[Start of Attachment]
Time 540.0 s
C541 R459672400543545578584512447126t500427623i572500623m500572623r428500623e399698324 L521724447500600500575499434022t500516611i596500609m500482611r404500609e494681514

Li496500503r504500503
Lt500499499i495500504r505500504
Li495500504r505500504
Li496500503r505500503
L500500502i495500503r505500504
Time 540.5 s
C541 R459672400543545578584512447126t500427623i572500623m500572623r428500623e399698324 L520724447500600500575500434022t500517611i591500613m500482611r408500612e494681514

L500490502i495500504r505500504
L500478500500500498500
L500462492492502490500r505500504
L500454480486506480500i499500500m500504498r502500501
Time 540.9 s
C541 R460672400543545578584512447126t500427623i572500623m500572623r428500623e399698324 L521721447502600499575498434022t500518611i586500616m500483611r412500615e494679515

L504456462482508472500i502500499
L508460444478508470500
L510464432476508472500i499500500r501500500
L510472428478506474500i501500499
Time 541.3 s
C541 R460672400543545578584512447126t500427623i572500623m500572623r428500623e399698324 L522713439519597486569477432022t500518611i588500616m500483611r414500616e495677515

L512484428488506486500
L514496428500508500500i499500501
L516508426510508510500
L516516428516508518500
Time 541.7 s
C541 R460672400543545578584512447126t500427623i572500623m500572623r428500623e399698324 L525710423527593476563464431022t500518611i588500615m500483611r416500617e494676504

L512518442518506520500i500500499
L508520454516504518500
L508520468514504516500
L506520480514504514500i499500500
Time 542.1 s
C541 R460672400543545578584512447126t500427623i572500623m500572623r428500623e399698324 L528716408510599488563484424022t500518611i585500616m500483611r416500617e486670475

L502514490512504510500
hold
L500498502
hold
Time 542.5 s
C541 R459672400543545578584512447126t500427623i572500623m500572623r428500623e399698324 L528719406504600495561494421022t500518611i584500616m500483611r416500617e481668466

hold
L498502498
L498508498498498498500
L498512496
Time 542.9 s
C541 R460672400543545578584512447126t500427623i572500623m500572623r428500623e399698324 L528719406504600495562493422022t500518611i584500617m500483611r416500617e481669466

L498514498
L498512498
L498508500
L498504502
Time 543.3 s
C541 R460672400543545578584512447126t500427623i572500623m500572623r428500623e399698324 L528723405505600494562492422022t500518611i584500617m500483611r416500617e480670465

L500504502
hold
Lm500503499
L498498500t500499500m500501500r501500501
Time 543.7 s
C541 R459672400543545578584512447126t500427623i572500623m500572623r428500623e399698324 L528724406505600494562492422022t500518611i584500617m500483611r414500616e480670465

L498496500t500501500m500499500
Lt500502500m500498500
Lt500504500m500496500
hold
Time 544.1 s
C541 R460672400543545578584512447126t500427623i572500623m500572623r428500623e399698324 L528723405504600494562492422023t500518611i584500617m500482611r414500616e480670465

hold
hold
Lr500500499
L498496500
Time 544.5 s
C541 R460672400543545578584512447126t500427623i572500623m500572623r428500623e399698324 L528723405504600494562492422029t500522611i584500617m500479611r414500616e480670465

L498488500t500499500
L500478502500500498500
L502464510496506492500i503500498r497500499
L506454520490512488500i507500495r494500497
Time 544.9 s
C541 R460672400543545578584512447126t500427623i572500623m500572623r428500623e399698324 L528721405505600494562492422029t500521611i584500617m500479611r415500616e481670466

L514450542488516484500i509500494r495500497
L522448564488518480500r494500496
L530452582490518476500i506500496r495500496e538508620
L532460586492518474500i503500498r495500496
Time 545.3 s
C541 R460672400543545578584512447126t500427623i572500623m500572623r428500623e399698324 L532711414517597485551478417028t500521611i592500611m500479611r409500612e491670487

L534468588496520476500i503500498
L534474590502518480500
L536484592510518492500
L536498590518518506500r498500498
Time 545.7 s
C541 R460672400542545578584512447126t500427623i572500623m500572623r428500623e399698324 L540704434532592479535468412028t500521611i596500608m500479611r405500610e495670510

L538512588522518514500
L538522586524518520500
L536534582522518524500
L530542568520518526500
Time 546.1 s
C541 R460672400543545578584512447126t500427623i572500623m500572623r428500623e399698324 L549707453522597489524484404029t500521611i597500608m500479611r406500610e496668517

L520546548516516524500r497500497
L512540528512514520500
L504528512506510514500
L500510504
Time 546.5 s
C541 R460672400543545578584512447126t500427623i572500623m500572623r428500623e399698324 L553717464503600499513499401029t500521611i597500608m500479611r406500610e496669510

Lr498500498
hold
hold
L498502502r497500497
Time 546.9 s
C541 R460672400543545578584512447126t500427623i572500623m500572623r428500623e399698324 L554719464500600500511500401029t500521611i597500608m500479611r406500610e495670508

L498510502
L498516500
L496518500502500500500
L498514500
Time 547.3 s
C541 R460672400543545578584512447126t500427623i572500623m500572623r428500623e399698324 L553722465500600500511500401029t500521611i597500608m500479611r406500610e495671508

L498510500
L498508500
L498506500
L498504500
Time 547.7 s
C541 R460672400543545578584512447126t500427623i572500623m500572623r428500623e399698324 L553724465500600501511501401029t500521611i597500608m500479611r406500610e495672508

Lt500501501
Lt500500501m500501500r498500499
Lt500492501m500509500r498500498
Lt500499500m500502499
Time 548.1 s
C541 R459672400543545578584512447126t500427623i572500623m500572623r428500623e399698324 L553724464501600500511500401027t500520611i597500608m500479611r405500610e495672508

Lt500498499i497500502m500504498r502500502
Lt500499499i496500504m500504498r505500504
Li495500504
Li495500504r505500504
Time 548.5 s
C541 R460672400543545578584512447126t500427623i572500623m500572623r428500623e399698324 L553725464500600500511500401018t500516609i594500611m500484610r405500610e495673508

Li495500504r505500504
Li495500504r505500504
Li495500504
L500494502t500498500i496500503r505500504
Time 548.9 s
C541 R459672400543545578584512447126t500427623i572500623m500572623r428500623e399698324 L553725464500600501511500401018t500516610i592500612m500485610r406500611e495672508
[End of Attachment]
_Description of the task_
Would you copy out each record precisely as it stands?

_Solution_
Time 540.0 s
C541 R459672400543545578584512447126t500427623i572500623m500572623r428500623e399698324 L521724447500600500575499434022t500516611i596500609m500482611r404500609e494681514

Li496500503r504500503
Lt500499499i495500504r505500504
Li495500504r505500504
Li496500503r505500503
L500500502i495500503r505500504
Time 540.5 s
C541 R459672400543545578584512447126t500427623i572500623m500572623r428500623e399698324 L520724447500600500575500434022t500517611i591500613m500482611r408500612e494681514

L500490502i495500504r505500504
L500478500500500498500
L500462492492502490500r505500504
L500454480486506480500i499500500m500504498r502500501
Time 540.9 s
C541 R460672400543545578584512447126t500427623i572500623m500572623r428500623e399698324 L521721447502600499575498434022t500518611i586500616m500483611r412500615e494679515

L504456462482508472500i502500499
L508460444478508470500
L510464432476508472500i499500500r501500500
L510472428478506474500i501500499
Time 541.3 s
C541 R460672400543545578584512447126t500427623i572500623m500572623r428500623e399698324 L522713439519597486569477432022t500518611i588500616m500483611r414500616e495677515

L512484428488506486500
L514496428500508500500i499500501
L516508426510508510500
L516516428516508518500
Time 541.7 s
C541 R460672400543545578584512447126t500427623i572500623m500572623r428500623e399698324 L525710423527593476563464431022t500518611i588500615m500483611r416500617e494676504

L512518442518506520500i500500499
L508520454516504518500
L508520468514504516500
L506520480514504514500i499500500
Time 542.1 s
C541 R460672400543545578584512447126t500427623i572500623m500572623r428500623e399698324 L528716408510599488563484424022t500518611i585500616m500483611r416500617e486670475

L502514490512504510500
hold
L500498502
hold
Time 542.5 s
C541 R459672400543545578584512447126t500427623i572500623m500572623r428500623e399698324 L528719406504600495561494421022t500518611i584500616m500483611r416500617e481668466

hold
L498502498
L498508498498498498500
L498512496
Time 542.9 s
C541 R460672400543545578584512447126t500427623i572500623m500572623r428500623e399698324 L528719406504600495562493422022t500518611i584500617m500483611r416500617e481669466

L498514498
L498512498
L498508500
L498504502
Time 543.3 s
C541 R460672400543545578584512447126t500427623i572500623m500572623r428500623e399698324 L528723405505600494562492422022t500518611i584500617m500483611r416500617e480670465

L500504502
hold
Lm500503499
L498498500t500499500m500501500r501500501
Time 543.7 s
C541 R459672400543545578584512447126t500427623i572500623m500572623r428500623e399698324 L528724406505600494562492422022t500518611i584500617m500483611r414500616e480670465

L498496500t500501500m500499500
Lt500502500m500498500
Lt500504500m500496500
hold
Time 544.1 s
C541 R460672400543545578584512447126t500427623i572500623m500572623r428500623e399698324 L528723405504600494562492422023t500518611i584500617m500482611r414500616e480670465

hold
hold
Lr500500499
L498496500
Time 544.5 s
C541 R460672400543545578584512447126t500427623i572500623m500572623r428500623e399698324 L528723405504600494562492422029t500522611i584500617m500479611r414500616e480670465

L498488500t500499500
L500478502500500498500
L502464510496506492500i503500498r497500499
L506454520490512488500i507500495r494500497
Time 544.9 s
C541 R460672400543545578584512447126t500427623i572500623m500572623r428500623e399698324 L528721405505600494562492422029t500521611i584500617m500479611r415500616e481670466

L514450542488516484500i509500494r495500497
L522448564488518480500r494500496
L530452582490518476500i506500496r495500496e538508620
L532460586492518474500i503500498r495500496
Time 545.3 s
C541 R460672400543545578584512447126t500427623i572500623m500572623r428500623e399698324 L532711414517597485551478417028t500521611i592500611m500479611r409500612e491670487

L534468588496520476500i503500498
L534474590502518480500
L536484592510518492500
L536498590518518506500r498500498
Time 545.7 s
C541 R460672400542545578584512447126t500427623i572500623m500572623r428500623e399698324 L540704434532592479535468412028t500521611i596500608m500479611r405500610e495670510

L538512588522518514500
L538522586524518520500
L536534582522518524500
L530542568520518526500
Time 546.1 s
C541 R460672400543545578584512447126t500427623i572500623m500572623r428500623e399698324 L549707453522597489524484404029t500521611i597500608m500479611r406500610e496668517

L520546548516516524500r497500497
L512540528512514520500
L504528512506510514500
L500510504
Time 546.5 s
C541 R460672400543545578584512447126t500427623i572500623m500572623r428500623e399698324 L553717464503600499513499401029t500521611i597500608m500479611r406500610e496669510

Lr498500498
hold
hold
L498502502r497500497
Time 546.9 s
C541 R460672400543545578584512447126t500427623i572500623m500572623r428500623e399698324 L554719464500600500511500401029t500521611i597500608m500479611r406500610e495670508

L498510502
L498516500
L496518500502500500500
L498514500
Time 547.3 s
C541 R460672400543545578584512447126t500427623i572500623m500572623r428500623e399698324 L553722465500600500511500401029t500521611i597500608m500479611r406500610e495671508

L498510500
L498508500
L498506500
L498504500
Time 547.7 s
C541 R460672400543545578584512447126t500427623i572500623m500572623r428500623e399698324 L553724465500600501511501401029t500521611i597500608m500479611r406500610e495672508

Lt500501501
Lt500500501m500501500r498500499
Lt500492501m500509500r498500498
Lt500499500m500502499
Time 548.1 s
C541 R459672400543545578584512447126t500427623i572500623m500572623r428500623e399698324 L553724464501600500511500401027t500520611i597500608m500479611r405500610e495672508

Lt500498499i497500502m500504498r502500502
Lt500499499i496500504m500504498r505500504
Li495500504
Li495500504r505500504
Time 548.5 s
C541 R460672400543545578584512447126t500427623i572500623m500572623r428500623e399698324 L553725464500600500511500401018t500516609i594500611m500484610r405500610e495673508

Li495500504r505500504
Li495500504r505500504
Li495500504
L500494502t500498500i496500503r505500504
Time 548.9 s
C541 R459672400543545578584512447126t500427623i572500623m500572623r428500623e399698324 L553725464500600501511500401018t500516610i592500612m500485610r406500611e495672508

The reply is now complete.